Where a party makes an unsolicited approach to gain control, the target Board may, after considering the proposal, decide:

  • That in principle they would recommend the bid to shareholders, in which case they would engage with the bidder to refine the terms of the transaction. If the parties reach consensus, the basic elements may be set out in an implementation agreement, and the parties will then proceed with an off-market bid or scheme of arrangement
  • They would not recommend the bid to shareholders, because it undervalues the target or because there are further growth opportunities for the target that might be lost if a change in control occurs. Once this decision is communicated to the bidder:
    • There may be further negotiations which result in an improved bid that the target Board supports
    • The bidder may decide to proceed without the target Board support (a hostile takeover)

Defending a takeover bid does not mean simply rejecting it – an effective defence means a timely and professional response so that control does not pass without the bidder paying an adequate premium.

When might the Takeovers Panel become involved?

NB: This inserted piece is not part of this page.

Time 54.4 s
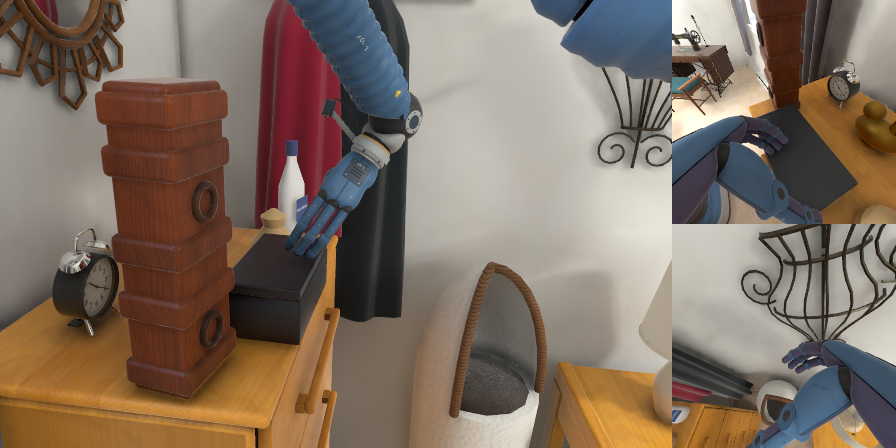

The bidder, target, Australian Securities Investment Corporation (ASIC) or any other person whose interests are affected can apply to the Takeovers Panel for a declaration of unacceptable circumstances. For example:

  • A target (or potential target) may approach the Panel where they believe that shareholders are acting in concert without disclosing that fact, or if they believe that a bidder’s offer document is misleading.
  • A bidder may approach the Panel where a target engages in “frustrating actions” that may prevent an actual or potential bid from proceeding without giving target shareholders opportunity to choose between alternative strategies for the company.

The Panel must consider, amongst other things:

  • Whether the circumstances appear to have an unacceptable effect.
  • The core principles in section 602 of the Corporations Act, such as the principle of an efficient, competitive and informed market, the requirement for transparency about the identity of a bidder and the importance of equal treatment of target shareholders.
  • Whether there has been a breach of specific requirements of the Corporations Act for the conduct of takeovers.

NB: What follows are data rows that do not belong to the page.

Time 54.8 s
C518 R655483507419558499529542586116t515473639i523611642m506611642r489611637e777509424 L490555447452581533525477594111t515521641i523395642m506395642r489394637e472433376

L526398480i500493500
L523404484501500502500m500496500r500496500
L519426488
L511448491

The Panel may find “unacceptable circumstances” even if there is no breach of the law.

“What’s in it for me?”

A takeover can be a highly stressful process at “the best of times”. In the current environment, Boards are already navigating more uncertainty than usual, and directors’ emotional and intellectual reserves may be deleted.

Taking some time to gather resources and “war game” a hypothetical unsolicited bid will put the Board in a better position to respond logically and skilfully even in a highly volatile business landscape. The side benefit of gaining a better understanding of the company’s inherent value and market context may also enable the board to take proactive action and implement a strategic transaction of their own.

DISCLAIMER: Because of the generality of this update, the information provided herein may not be applicable in all situations and should not be acted upon without specific legal advice based on particular situations.